Program Manager and Copyright Advisor for Harvard University, Kyle K. Courtney, responded to this recent decision: “Although strictly an EU decision, this could generate some thoughts for our struggles with e-books here in the U.S. Remember, the case comes from the Netherlands, where public libraries are required to pay royalties for the books they lend out as part of a “public lending” right.  These fees are distributed to writers, artists, and publishers via collecting societies. However, this public lending right in the Netherlands did not apply to e-books. Therefore, libraries could only lend out e-books for which they have purchased a license from the publisher.
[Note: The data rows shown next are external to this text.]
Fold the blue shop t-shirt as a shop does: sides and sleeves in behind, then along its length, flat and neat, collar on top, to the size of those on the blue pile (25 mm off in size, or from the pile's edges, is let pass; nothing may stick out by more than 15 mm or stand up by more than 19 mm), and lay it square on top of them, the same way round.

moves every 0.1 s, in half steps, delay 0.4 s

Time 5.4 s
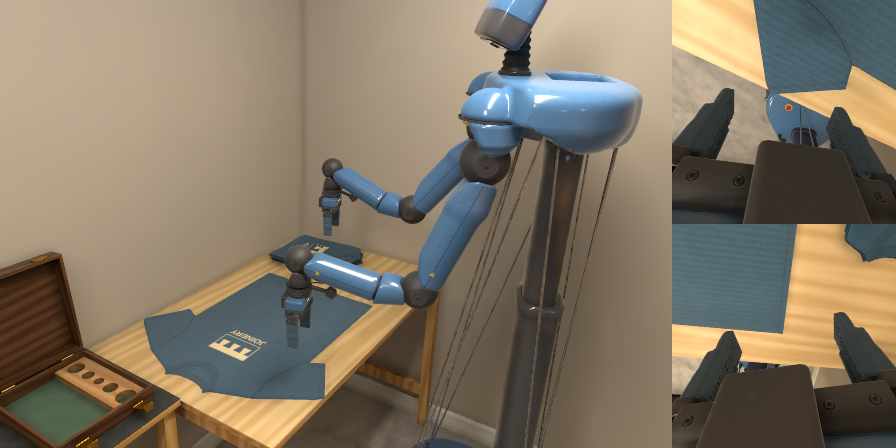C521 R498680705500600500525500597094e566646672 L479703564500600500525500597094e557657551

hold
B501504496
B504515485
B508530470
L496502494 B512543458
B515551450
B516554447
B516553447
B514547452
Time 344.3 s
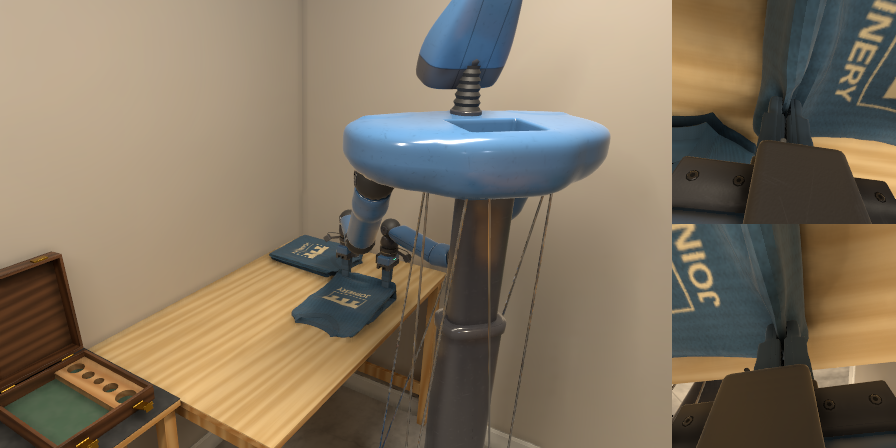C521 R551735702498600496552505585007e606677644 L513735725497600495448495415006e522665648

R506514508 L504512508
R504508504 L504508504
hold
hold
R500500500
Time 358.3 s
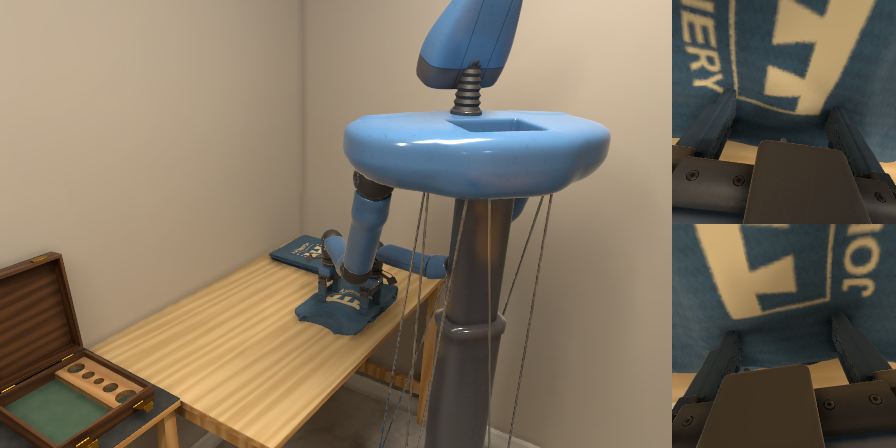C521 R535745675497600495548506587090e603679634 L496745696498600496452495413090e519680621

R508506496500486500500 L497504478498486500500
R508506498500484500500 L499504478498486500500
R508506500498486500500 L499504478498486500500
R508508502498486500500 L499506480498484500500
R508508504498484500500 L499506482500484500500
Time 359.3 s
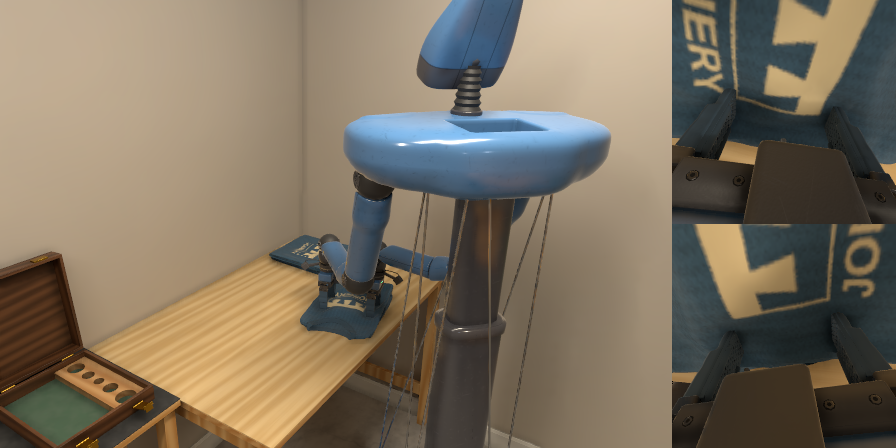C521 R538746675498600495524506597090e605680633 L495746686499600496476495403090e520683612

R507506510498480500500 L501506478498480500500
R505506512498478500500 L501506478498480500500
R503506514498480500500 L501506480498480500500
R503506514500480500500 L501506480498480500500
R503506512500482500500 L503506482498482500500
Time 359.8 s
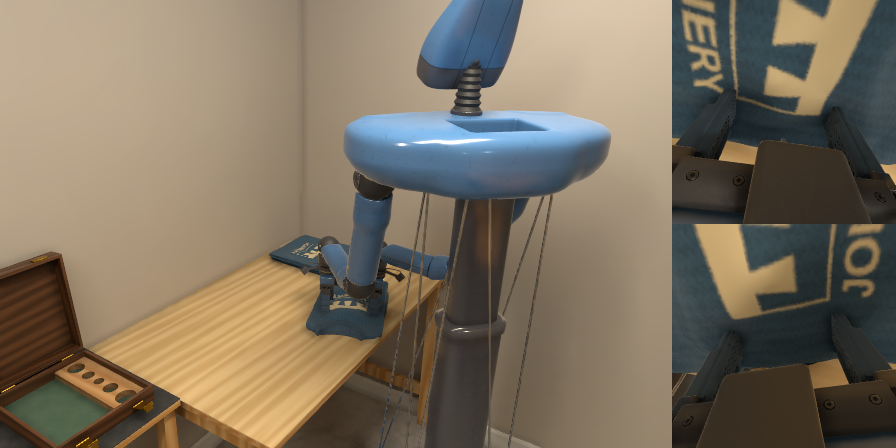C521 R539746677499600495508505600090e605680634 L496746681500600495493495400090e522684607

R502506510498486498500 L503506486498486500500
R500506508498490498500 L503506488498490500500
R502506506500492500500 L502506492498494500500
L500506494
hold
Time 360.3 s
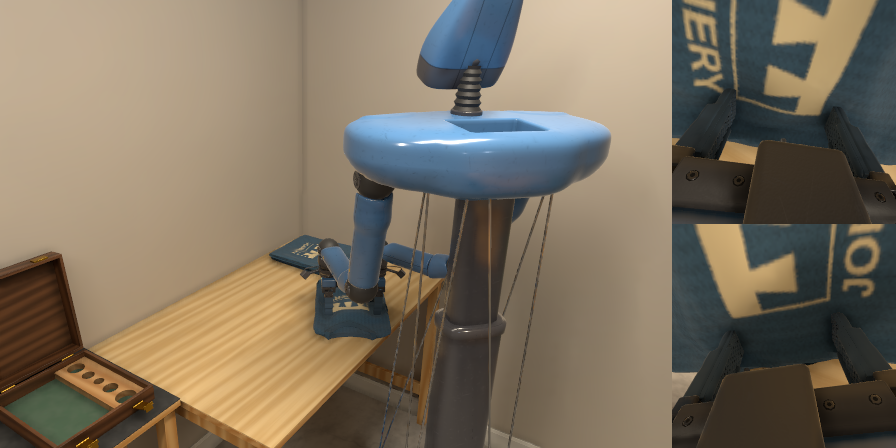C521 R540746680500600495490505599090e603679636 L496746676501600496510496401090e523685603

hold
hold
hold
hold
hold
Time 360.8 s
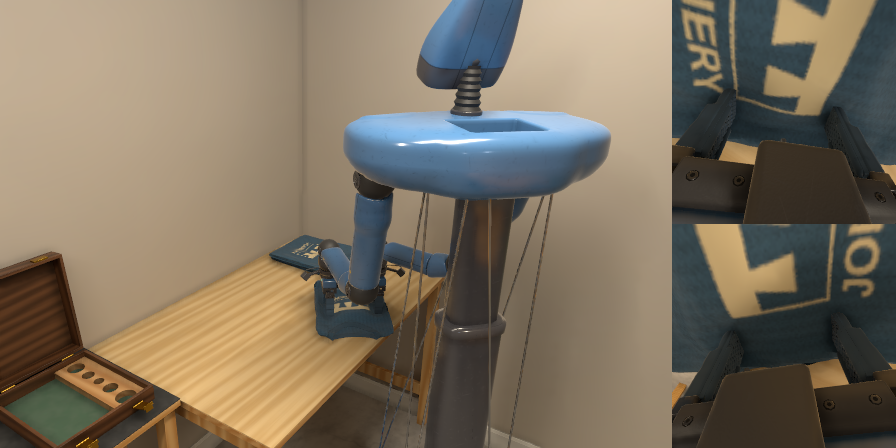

That’s where we are in the U.S.: We “rent” our e-books. We don’t own them. And when we don’t own them, we lose a lot of use-based options. These e-books are governed by restrictive licensing (truly, it looks a lot like a lease or limited license) that can prevent some of our core practices such as basic loans, interlibrary loan, preservation copies, or even printing for distribution.

This EU decision is hopeful because it suggests that a “dynamic” or “evolving” interpretation of the EU copyright directive should be applied, and that lending of e-books is certainly the modern equivalent of the lending of printed books. That is a big statement! We need something like that here in the U.S. – a fresh reading of the copyright act, especially the first sale doctrine, which is the law that allows libraries to loan print books, as long as they have purchased the work legally.

But our courts, our copyright office, and others have rejected this notion of a “digital first sale” right.  This rejection makes it clear that first sale rights mainly apply to physical, not digital, disposal of copies.

If we can’t have legislation, and we are stuck with licensing, then maybe we can do what the EU court advocated for in its opinion via license: If libraries are purchasing e-books, they need to advocate for clauses in the contract that best serve their mission, their community, and their collection policies. A contract isn’t formalized until it is signed – take the time to try and negotiate. Introduce interlibrary loan clauses, preservation clauses, reject terms that harm collection development goals, or the mission of the libraries.

Perhaps we can learn from this decision on how to advocate for our own U.S.-based e-book purchasing and lending.”

Stay tuned for Kyle’s full analysis in the next issue of CRIV Sheet.

Congress.gov Webinar

Set your calendars for a webinar which will provide a basic overview of the newly launched Congress.gov, formerly THOMAS.gov, for Thursday, November 10 (2:00 to 3:00 PM EST).  From their announcement:  “While the focus of the session will be searching legislation and the Congressional member information attached to the legislation, the new features of Congress.gov will be highlighted as well.”  Click here to register:  https://www.eventbrite.com/e/congressgov-webinar-tickets-28053155744

Listen to This

Keeping up with legal news and building subject area expertise are challenging for librarians, attorneys, professors, and students. ModioLegal works to make this easier. ModioLegal records legal news and provides access via a high-quality, proprietary platform that can be played back on devices such car audio systems, mobile or home devices. This service allows users to multitask by listening to current awareness content while commuting, traveling, exercising, or even grabbing lunch.

News content is recorded by law school students in a natural speaking voice to provide a higher level of comprehension than a computer-generated narration. Students also gain legal verbal communication practice and possible name recognition (student narrators provide their name, school and year of graduation at the beginning of each recording).

ModioLegal is currently negotiating agreements to add additional content and plans to expand its presence in academia by providing discounted access to law schools.

CRIV Sheet Vol. 39 No. 1 Now Available

The latest edition of The CRIV Sheet is now available. In this new issue, we continue the tradition of recapping programs from the  AALL Annual Meeting.   We have summaries of several programs from this summer’s meeting in Chicago. If you missed the meeting in the Windy City,  were unable to attend a program because of a scheduling conflict, or want a quick refresher, we invite you to check out this new issue.